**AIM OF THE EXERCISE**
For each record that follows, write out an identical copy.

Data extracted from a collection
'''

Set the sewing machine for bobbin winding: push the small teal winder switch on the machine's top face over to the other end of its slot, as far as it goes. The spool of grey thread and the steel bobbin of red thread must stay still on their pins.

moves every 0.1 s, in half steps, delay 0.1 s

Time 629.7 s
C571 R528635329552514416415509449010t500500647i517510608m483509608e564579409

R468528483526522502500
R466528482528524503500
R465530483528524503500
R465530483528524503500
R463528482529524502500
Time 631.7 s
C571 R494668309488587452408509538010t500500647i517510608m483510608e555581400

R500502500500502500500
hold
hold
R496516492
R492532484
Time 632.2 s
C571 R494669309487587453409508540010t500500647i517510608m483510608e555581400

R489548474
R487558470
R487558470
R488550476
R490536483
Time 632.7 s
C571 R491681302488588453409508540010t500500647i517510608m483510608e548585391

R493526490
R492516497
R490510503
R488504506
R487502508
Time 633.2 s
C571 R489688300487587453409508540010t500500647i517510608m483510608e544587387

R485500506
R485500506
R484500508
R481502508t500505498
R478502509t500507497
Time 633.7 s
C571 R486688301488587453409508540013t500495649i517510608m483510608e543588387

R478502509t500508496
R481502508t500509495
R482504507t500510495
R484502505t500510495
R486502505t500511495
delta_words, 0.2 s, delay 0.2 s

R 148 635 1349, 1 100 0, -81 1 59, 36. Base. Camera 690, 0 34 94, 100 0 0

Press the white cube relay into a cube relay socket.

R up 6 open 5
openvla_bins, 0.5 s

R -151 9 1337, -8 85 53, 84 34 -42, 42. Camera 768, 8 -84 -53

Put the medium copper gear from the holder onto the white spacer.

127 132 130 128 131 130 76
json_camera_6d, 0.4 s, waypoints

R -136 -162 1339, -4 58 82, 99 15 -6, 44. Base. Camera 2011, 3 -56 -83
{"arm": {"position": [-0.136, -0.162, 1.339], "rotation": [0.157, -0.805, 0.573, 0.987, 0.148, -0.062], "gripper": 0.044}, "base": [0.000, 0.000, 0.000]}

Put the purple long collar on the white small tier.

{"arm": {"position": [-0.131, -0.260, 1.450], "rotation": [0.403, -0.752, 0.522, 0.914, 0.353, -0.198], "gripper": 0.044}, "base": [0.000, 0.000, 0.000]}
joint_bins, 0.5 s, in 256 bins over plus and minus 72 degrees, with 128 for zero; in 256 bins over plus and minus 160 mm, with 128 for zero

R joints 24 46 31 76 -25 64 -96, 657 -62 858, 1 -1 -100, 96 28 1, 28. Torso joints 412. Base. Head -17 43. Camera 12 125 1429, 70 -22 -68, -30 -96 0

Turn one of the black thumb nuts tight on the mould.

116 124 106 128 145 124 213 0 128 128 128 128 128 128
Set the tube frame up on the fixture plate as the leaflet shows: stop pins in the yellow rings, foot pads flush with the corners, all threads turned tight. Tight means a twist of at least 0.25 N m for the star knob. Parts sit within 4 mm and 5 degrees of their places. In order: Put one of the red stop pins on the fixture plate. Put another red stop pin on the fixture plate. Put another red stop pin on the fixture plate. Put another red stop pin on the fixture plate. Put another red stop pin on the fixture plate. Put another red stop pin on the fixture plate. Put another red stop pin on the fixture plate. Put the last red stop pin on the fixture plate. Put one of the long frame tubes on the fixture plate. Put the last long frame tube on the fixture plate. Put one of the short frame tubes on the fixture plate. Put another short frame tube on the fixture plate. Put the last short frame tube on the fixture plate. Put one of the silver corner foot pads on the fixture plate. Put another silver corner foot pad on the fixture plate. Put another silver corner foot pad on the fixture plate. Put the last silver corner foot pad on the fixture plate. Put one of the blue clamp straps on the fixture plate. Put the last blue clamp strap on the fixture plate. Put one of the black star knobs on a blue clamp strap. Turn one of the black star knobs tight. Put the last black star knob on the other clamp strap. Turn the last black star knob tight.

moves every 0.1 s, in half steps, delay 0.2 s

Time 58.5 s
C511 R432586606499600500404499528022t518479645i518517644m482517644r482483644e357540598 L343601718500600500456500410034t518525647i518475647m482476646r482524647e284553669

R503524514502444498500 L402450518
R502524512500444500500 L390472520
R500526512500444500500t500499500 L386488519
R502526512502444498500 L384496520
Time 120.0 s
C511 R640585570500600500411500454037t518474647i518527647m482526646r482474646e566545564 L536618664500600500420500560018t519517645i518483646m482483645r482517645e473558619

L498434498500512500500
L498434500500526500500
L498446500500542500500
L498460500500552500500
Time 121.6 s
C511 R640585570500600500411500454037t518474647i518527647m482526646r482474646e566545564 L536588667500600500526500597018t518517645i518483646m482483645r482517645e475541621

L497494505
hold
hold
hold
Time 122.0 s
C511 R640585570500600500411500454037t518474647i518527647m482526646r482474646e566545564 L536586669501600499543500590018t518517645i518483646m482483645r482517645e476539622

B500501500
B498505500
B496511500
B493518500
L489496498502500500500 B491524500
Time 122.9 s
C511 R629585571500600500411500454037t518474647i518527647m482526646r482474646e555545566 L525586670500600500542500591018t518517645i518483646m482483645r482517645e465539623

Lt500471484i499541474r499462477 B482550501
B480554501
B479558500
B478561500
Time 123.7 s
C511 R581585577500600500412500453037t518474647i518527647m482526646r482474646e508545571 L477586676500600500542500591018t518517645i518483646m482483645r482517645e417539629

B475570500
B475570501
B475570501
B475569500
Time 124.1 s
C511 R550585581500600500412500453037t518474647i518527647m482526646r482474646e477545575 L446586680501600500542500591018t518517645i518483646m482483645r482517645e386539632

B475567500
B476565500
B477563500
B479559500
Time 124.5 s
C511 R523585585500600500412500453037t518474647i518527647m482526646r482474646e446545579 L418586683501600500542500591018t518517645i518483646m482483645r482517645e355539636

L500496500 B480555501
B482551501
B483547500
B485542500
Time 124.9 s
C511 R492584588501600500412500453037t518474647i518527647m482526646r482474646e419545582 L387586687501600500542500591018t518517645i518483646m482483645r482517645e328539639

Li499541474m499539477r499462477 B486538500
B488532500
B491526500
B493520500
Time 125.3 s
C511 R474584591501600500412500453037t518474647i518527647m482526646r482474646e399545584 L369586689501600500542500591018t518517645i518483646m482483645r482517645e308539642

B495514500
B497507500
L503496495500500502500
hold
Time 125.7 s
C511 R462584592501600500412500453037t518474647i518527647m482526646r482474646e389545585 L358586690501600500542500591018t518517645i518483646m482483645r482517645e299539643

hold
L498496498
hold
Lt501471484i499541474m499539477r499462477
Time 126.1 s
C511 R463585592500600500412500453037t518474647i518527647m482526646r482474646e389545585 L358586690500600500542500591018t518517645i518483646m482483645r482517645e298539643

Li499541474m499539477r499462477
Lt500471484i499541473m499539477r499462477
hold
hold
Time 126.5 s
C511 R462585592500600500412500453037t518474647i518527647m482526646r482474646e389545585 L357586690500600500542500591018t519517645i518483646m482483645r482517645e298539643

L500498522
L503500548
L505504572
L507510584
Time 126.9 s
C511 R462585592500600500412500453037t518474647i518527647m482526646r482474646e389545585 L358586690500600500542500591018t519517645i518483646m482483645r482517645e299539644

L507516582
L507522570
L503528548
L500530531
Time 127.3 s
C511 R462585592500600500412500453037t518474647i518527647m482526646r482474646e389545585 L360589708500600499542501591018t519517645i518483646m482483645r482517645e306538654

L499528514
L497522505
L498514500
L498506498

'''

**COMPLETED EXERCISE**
Set the sewing machine for bobbin winding: push the small teal winder switch on the machine's top face over to the other end of its slot, as far as it goes. The spool of grey thread and the steel bobbin of red thread must stay still on their pins.

moves every 0.1 s, in half steps, delay 0.1 s

Time 629.7 s
C571 R528635329552514416415509449010t500500647i517510608m483509608e564579409

R468528483526522502500
R466528482528524503500
R465530483528524503500
R465530483528524503500
R463528482529524502500
Time 631.7 s
C571 R494668309488587452408509538010t500500647i517510608m483510608e555581400

R500502500500502500500
hold
hold
R496516492
R492532484
Time 632.2 s
C571 R494669309487587453409508540010t500500647i517510608m483510608e555581400

R489548474
R487558470
R487558470
R488550476
R490536483
Time 632.7 s
C571 R491681302488588453409508540010t500500647i517510608m483510608e548585391

R493526490
R492516497
R490510503
R488504506
R487502508
Time 633.2 s
C571 R489688300487587453409508540010t500500647i517510608m483510608e544587387

R485500506
R485500506
R484500508
R481502508t500505498
R478502509t500507497
Time 633.7 s
C571 R486688301488587453409508540013t500495649i517510608m483510608e543588387

R478502509t500508496
R481502508t500509495
R482504507t500510495
R484502505t500510495
R486502505t500511495
delta_words, 0.2 s, delay 0.2 s

R 148 635 1349, 1 100 0, -81 1 59, 36. Base. Camera 690, 0 34 94, 100 0 0

Press the white cube relay into a cube relay socket.

R up 6 open 5
openvla_bins, 0.5 s

R -151 9 1337, -8 85 53, 84 34 -42, 42. Camera 768, 8 -84 -53

Put the medium copper gear from the holder onto the white spacer.

127 132 130 128 131 130 76
json_camera_6d, 0.4 s, waypoints

R -136 -162 1339, -4 58 82, 99 15 -6, 44. Base. Camera 2011, 3 -56 -83
{"arm": {"position": [-0.136, -0.162, 1.339], "rotation": [0.157, -0.805, 0.573, 0.987, 0.148, -0.062], "gripper": 0.044}, "base": [0.000, 0.000, 0.000]}

Put the purple long collar on the white small tier.

{"arm": {"position": [-0.131, -0.260, 1.450], "rotation": [0.403, -0.752, 0.522, 0.914, 0.353, -0.198], "gripper": 0.044}, "base": [0.000, 0.000, 0.000]}
joint_bins, 0.5 s, in 256 bins over plus and minus 72 degrees, with 128 for zero; in 256 bins over plus and minus 160 mm, with 128 for zero

R joints 24 46 31 76 -25 64 -96, 657 -62 858, 1 -1 -100, 96 28 1, 28. Torso joints 412. Base. Head -17 43. Camera 12 125 1429, 70 -22 -68, -30 -96 0

Turn one of the black thumb nuts tight on the mould.

116 124 106 128 145 124 213 0 128 128 128 128 128 128
Set the tube frame up on the fixture plate as the leaflet shows: stop pins in the yellow rings, foot pads flush with the corners, all threads turned tight. Tight means a twist of at least 0.25 N m for the star knob. Parts sit within 4 mm and 5 degrees of their places. In order: Put one of the red stop pins on the fixture plate. Put another red stop pin on the fixture plate. Put another red stop pin on the fixture plate. Put another red stop pin on the fixture plate. Put another red stop pin on the fixture plate. Put another red stop pin on the fixture plate. Put another red stop pin on the fixture plate. Put the last red stop pin on the fixture plate. Put one of the long frame tubes on the fixture plate. Put the last long frame tube on the fixture plate. Put one of the short frame tubes on the fixture plate. Put another short frame tube on the fixture plate. Put the last short frame tube on the fixture plate. Put one of the silver corner foot pads on the fixture plate. Put another silver corner foot pad on the fixture plate. Put another silver corner foot pad on the fixture plate. Put the last silver corner foot pad on the fixture plate. Put one of the blue clamp straps on the fixture plate. Put the last blue clamp strap on the fixture plate. Put one of the black star knobs on a blue clamp strap. Turn one of the black star knobs tight. Put the last black star knob on the other clamp strap. Turn the last black star knob tight.

moves every 0.1 s, in half steps, delay 0.2 s

Time 58.5 s
C511 R432586606499600500404499528022t518479645i518517644m482517644r482483644e357540598 L343601718500600500456500410034t518525647i518475647m482476646r482524647e284553669

R503524514502444498500 L402450518
R502524512500444500500 L390472520
R500526512500444500500t500499500 L386488519
R502526512502444498500 L384496520
Time 120.0 s
C511 R640585570500600500411500454037t518474647i518527647m482526646r482474646e566545564 L536618664500600500420500560018t519517645i518483646m482483645r482517645e473558619

L498434498500512500500
L498434500500526500500
L498446500500542500500
L498460500500552500500
Time 121.6 s
C511 R640585570500600500411500454037t518474647i518527647m482526646r482474646e566545564 L536588667500600500526500597018t518517645i518483646m482483645r482517645e475541621

L497494505
hold
hold
hold
Time 122.0 s
C511 R640585570500600500411500454037t518474647i518527647m482526646r482474646e566545564 L536586669501600499543500590018t518517645i518483646m482483645r482517645e476539622

B500501500
B498505500
B496511500
B493518500
L489496498502500500500 B491524500
Time 122.9 s
C511 R629585571500600500411500454037t518474647i518527647m482526646r482474646e555545566 L525586670500600500542500591018t518517645i518483646m482483645r482517645e465539623

Lt500471484i499541474r499462477 B482550501
B480554501
B479558500
B478561500
Time 123.7 s
C511 R581585577500600500412500453037t518474647i518527647m482526646r482474646e508545571 L477586676500600500542500591018t518517645i518483646m482483645r482517645e417539629

B475570500
B475570501
B475570501
B475569500
Time 124.1 s
C511 R550585581500600500412500453037t518474647i518527647m482526646r482474646e477545575 L446586680501600500542500591018t518517645i518483646m482483645r482517645e386539632

B475567500
B476565500
B477563500
B479559500
Time 124.5 s
C511 R523585585500600500412500453037t518474647i518527647m482526646r482474646e446545579 L418586683501600500542500591018t518517645i518483646m482483645r482517645e355539636

L500496500 B480555501
B482551501
B483547500
B485542500
Time 124.9 s
C511 R492584588501600500412500453037t518474647i518527647m482526646r482474646e419545582 L387586687501600500542500591018t518517645i518483646m482483645r482517645e328539639

Li499541474m499539477r499462477 B486538500
B488532500
B491526500
B493520500
Time 125.3 s
C511 R474584591501600500412500453037t518474647i518527647m482526646r482474646e399545584 L369586689501600500542500591018t518517645i518483646m482483645r482517645e308539642

B495514500
B497507500
L503496495500500502500
hold
Time 125.7 s
C511 R462584592501600500412500453037t518474647i518527647m482526646r482474646e389545585 L358586690501600500542500591018t518517645i518483646m482483645r482517645e299539643

hold
L498496498
hold
Lt501471484i499541474m499539477r499462477
Time 126.1 s
C511 R463585592500600500412500453037t518474647i518527647m482526646r482474646e389545585 L358586690500600500542500591018t518517645i518483646m482483645r482517645e298539643

Li499541474m499539477r499462477
Lt500471484i499541473m499539477r499462477
hold
hold
Time 126.5 s
C511 R462585592500600500412500453037t518474647i518527647m482526646r482474646e389545585 L357586690500600500542500591018t519517645i518483646m482483645r482517645e298539643

L500498522
L503500548
L505504572
L507510584
Time 126.9 s
C511 R462585592500600500412500453037t518474647i518527647m482526646r482474646e389545585 L358586690500600500542500591018t519517645i518483646m482483645r482517645e299539644

L507516582
L507522570
L503528548
L500530531
Time 127.3 s
C511 R462585592500600500412500453037t518474647i518527647m482526646r482474646e389545585 L360589708500600499542501591018t519517645i518483646m482483645r482517645e306538654

L499528514
L497522505
L498514500
L498506498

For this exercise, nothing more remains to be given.